Diferentemente do protocolo até então, em que a vacinação só começava depois dos primeiros casos em humanos, a população começou a ser vacinada ainda quando os primeiros macacos tiveram a morte pelo vírus confirmada.
“Vimos que o vírus se movia até três quilômetros por dia e estava chegando a uma área bastante populosa, que é a Grande São Paulo, com 12 milhões de pessoas.
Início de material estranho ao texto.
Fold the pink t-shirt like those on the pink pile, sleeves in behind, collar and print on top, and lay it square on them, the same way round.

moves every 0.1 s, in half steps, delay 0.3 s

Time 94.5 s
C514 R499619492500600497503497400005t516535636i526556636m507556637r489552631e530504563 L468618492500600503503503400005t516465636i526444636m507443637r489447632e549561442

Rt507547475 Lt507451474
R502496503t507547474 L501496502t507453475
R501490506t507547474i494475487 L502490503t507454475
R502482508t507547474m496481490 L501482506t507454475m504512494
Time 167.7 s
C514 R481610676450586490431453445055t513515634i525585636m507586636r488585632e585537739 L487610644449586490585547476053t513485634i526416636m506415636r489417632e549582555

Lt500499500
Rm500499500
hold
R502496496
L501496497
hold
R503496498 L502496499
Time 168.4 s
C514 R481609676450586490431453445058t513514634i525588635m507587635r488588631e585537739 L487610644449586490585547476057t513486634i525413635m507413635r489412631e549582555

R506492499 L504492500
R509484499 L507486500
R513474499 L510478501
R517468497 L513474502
Então começamos a fazer campanhas de vacinação onde prevíamos que ele fosse chegar”, disse De Paula.
“Se fôssemos esperar aparecer casos em pessoas para começar a vacinar, haveria muito mais mortes”, disse Marcos Boulos, coordenador de Controle de Doenças da SES-SP e professor da Faculdade de Medicina da Universidade de São Paulo (USP).
Quando o vírus chegou ao distrito de Anhanguera, 100% da população estava vacinada. Tanto que houve mortes de macacos, mas nenhuma de humanos. Em Mairiporã, 85% da população foi vacinada. Mesmo assim, um grande número de casos e mortes acometeu o município, que chegou a decretar estado de calamidade pública.
“Não conseguimos vacinar todos em Mairiporã porque é uma área de ocupação das matas, com difícil acesso. Há lugares bastante isolados, como o bairro Barro Preto, em que a população quase não sai e onde as equipes não conseguem chegar. Por isso houve ainda tantos casos”, disse Boulos à Agência FAPESP.
Além da nova forma de evitar que o vírus se espalhasse, o livro mostra como as equipes se prepararam para lidar com os doentes graves. Embora o transplante de fígado seja o procedimento padrão para falência hepática, foi definido que os pacientes com febre amarela deveriam passar na frente da fila de transplante, dado o risco de morte.
Durante a epidemia foi realizado o primeiro transplante de fígado em um paciente de febre amarela no mundo.
O trabalho foi reconhecido pela Organização Panamericana de Saúde (Opas), que colaborou com recursos durante a epidemia e patrocinou a produção do livro. Boulos foi recentemente ao Senegal a convite da Opas para apresentar os dados obtidos no Brasil e contribuir para a compreensão do vírus na África.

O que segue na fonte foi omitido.